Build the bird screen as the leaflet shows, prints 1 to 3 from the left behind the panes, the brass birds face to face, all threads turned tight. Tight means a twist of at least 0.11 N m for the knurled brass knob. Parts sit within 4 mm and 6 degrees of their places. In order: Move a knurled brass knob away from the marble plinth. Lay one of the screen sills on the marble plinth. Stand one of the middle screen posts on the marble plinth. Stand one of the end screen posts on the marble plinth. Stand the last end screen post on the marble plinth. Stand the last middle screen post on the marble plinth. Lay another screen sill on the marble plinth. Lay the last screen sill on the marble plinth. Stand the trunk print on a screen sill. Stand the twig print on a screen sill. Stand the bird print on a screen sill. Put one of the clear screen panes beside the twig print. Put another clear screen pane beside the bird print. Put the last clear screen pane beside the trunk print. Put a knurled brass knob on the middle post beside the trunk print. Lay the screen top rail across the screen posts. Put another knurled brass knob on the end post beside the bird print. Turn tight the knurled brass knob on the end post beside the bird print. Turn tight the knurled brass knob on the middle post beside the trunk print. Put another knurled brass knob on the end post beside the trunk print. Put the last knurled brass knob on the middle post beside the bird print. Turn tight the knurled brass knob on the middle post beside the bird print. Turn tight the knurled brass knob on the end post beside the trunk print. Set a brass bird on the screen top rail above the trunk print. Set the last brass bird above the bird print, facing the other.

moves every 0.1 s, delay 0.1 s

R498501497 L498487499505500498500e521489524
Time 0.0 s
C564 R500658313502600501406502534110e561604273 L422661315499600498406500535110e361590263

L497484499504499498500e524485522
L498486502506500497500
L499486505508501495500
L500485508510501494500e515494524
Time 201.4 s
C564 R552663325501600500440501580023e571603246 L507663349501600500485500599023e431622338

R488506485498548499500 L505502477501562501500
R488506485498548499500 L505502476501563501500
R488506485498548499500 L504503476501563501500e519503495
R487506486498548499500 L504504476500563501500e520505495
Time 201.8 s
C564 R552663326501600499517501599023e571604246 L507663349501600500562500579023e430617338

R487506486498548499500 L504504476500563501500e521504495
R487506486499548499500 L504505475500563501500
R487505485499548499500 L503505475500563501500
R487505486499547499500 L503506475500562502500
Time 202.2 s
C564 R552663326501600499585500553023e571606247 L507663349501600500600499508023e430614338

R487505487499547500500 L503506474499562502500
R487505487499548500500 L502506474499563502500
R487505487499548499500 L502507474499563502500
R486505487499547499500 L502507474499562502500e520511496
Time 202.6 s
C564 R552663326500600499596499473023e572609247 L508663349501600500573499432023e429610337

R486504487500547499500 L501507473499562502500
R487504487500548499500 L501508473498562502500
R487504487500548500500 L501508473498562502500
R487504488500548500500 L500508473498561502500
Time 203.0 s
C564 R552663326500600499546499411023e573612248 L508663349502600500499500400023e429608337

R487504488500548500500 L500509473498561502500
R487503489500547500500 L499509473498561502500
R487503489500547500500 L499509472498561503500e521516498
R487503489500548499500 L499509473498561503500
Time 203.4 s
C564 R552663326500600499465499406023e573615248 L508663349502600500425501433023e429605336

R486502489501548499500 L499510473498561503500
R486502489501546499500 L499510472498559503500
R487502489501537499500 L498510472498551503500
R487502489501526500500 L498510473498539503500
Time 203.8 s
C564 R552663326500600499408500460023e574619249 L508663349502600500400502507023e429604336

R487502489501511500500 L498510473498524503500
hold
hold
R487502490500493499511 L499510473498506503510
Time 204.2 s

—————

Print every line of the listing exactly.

Build the bird screen as the leaflet shows, prints 1 to 3 from the left behind the panes, the brass birds face to face, all threads turned tight. Tight means a twist of at least 0.11 N m for the knurled brass knob. Parts sit within 4 mm and 6 degrees of their places. In order: Move a knurled brass knob away from the marble plinth. Lay one of the screen sills on the marble plinth. Stand one of the middle screen posts on the marble plinth. Stand one of the end screen posts on the marble plinth. Stand the last end screen post on the marble plinth. Stand the last middle screen post on the marble plinth. Lay another screen sill on the marble plinth. Lay the last screen sill on the marble plinth. Stand the trunk print on a screen sill. Stand the twig print on a screen sill. Stand the bird print on a screen sill. Put one of the clear screen panes beside the twig print. Put another clear screen pane beside the bird print. Put the last clear screen pane beside the trunk print. Put a knurled brass knob on the middle post beside the trunk print. Lay the screen top rail across the screen posts. Put another knurled brass knob on the end post beside the bird print. Turn tight the knurled brass knob on the end post beside the bird print. Turn tight the knurled brass knob on the middle post beside the trunk print. Put another knurled brass knob on the end post beside the trunk print. Put the last knurled brass knob on the middle post beside the bird print. Turn tight the knurled brass knob on the middle post beside the bird print. Turn tight the knurled brass knob on the end post beside the trunk print. Set a brass bird on the screen top rail above the trunk print. Set the last brass bird above the bird print, facing the other.

moves every 0.1 s, delay 0.1 s

R498501497 L498487499505500498500e521489524
Time 0.0 s
C564 R500658313502600501406502534110e561604273 L422661315499600498406500535110e361590263

L497484499504499498500e524485522
L498486502506500497500
L499486505508501495500
L500485508510501494500e515494524
Time 201.4 s
C564 R552663325501600500440501580023e571603246 L507663349501600500485500599023e431622338

R488506485498548499500 L505502477501562501500
R488506485498548499500 L505502476501563501500
R488506485498548499500 L504503476501563501500e519503495
R487506486498548499500 L504504476500563501500e520505495
Time 201.8 s
C564 R552663326501600499517501599023e571604246 L507663349501600500562500579023e430617338

R487506486498548499500 L504504476500563501500e521504495
R487506486499548499500 L504505475500563501500
R487505485499548499500 L503505475500563501500
R487505486499547499500 L503506475500562502500
Time 202.2 s
C564 R552663326501600499585500553023e571606247 L507663349501600500600499508023e430614338

R487505487499547500500 L503506474499562502500
R487505487499548500500 L502506474499563502500
R487505487499548499500 L502507474499563502500
R486505487499547499500 L502507474499562502500e520511496
Time 202.6 s
C564 R552663326500600499596499473023e572609247 L508663349501600500573499432023e429610337

R486504487500547499500 L501507473499562502500
R487504487500548499500 L501508473498562502500
R487504487500548500500 L501508473498562502500
R487504488500548500500 L500508473498561502500
Time 203.0 s
C564 R552663326500600499546499411023e573612248 L508663349502600500499500400023e429608337

R487504488500548500500 L500509473498561502500
R487503489500547500500 L499509473498561502500
R487503489500547500500 L499509472498561503500e521516498
R487503489500548499500 L499509473498561503500
Time 203.4 s
C564 R552663326500600499465499406023e573615248 L508663349502600500425501433023e429605336

R486502489501548499500 L499510473498561503500
R486502489501546499500 L499510472498559503500
R487502489501537499500 L498510472498551503500
R487502489501526500500 L498510473498539503500
Time 203.8 s
C564 R552663326500600499408500460023e574619249 L508663349502600500400502507023e429604336

R487502489501511500500 L498510473498524503500
hold
hold
R487502490500493499511 L499510473498506503510
Time 204.2 s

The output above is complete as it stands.